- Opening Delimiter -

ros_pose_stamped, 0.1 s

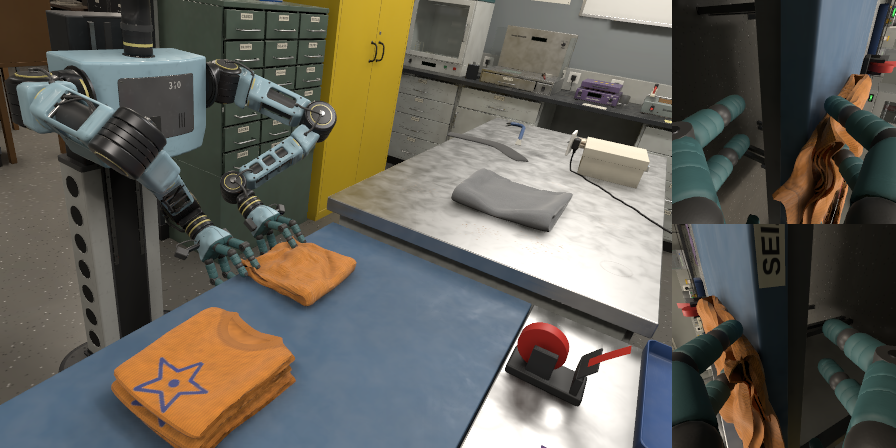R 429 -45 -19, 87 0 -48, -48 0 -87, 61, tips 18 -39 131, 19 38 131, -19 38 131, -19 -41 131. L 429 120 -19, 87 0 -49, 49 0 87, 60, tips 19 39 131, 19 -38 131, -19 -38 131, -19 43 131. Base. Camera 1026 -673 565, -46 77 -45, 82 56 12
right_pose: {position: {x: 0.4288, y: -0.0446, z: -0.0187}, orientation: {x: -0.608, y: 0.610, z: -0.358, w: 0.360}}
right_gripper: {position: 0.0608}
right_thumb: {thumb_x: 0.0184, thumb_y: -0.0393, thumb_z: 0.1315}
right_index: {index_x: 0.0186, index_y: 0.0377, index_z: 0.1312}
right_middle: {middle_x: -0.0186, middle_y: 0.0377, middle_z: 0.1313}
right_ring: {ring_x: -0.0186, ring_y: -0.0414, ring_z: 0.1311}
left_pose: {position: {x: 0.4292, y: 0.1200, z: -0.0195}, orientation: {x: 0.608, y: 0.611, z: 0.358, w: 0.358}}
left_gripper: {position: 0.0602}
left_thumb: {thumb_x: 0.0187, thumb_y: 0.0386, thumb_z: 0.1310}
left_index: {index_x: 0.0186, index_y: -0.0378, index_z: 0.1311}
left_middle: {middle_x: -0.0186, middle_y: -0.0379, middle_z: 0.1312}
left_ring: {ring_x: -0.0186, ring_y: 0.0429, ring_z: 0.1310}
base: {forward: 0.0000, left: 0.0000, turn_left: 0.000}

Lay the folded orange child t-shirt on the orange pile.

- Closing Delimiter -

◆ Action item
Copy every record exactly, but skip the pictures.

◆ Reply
ros_pose_stamped, 0.1 s

R 429 -45 -19, 87 0 -48, -48 0 -87, 61, tips 18 -39 131, 19 38 131, -19 38 131, -19 -41 131. L 429 120 -19, 87 0 -49, 49 0 87, 60, tips 19 39 131, 19 -38 131, -19 -38 131, -19 43 131. Base. Camera 1026 -673 565, -46 77 -45, 82 56 12
right_pose: {position: {x: 0.4288, y: -0.0446, z: -0.0187}, orientation: {x: -0.608, y: 0.610, z: -0.358, w: 0.360}}
right_gripper: {position: 0.0608}
right_thumb: {thumb_x: 0.0184, thumb_y: -0.0393, thumb_z: 0.1315}
right_index: {index_x: 0.0186, index_y: 0.0377, index_z: 0.1312}
right_middle: {middle_x: -0.0186, middle_y: 0.0377, middle_z: 0.1313}
right_ring: {ring_x: -0.0186, ring_y: -0.0414, ring_z: 0.1311}
left_pose: {position: {x: 0.4292, y: 0.1200, z: -0.0195}, orientation: {x: 0.608, y: 0.611, z: 0.358, w: 0.358}}
left_gripper: {position: 0.0602}
left_thumb: {thumb_x: 0.0187, thumb_y: 0.0386, thumb_z: 0.1310}
left_index: {index_x: 0.0186, index_y: -0.0378, index_z: 0.1311}
left_middle: {middle_x: -0.0186, middle_y: -0.0379, middle_z: 0.1312}
left_ring: {ring_x: -0.0186, ring_y: 0.0429, ring_z: 0.1310}
base: {forward: 0.0000, left: 0.0000, turn_left: 0.000}

Lay the folded orange child t-shirt on the orange pile.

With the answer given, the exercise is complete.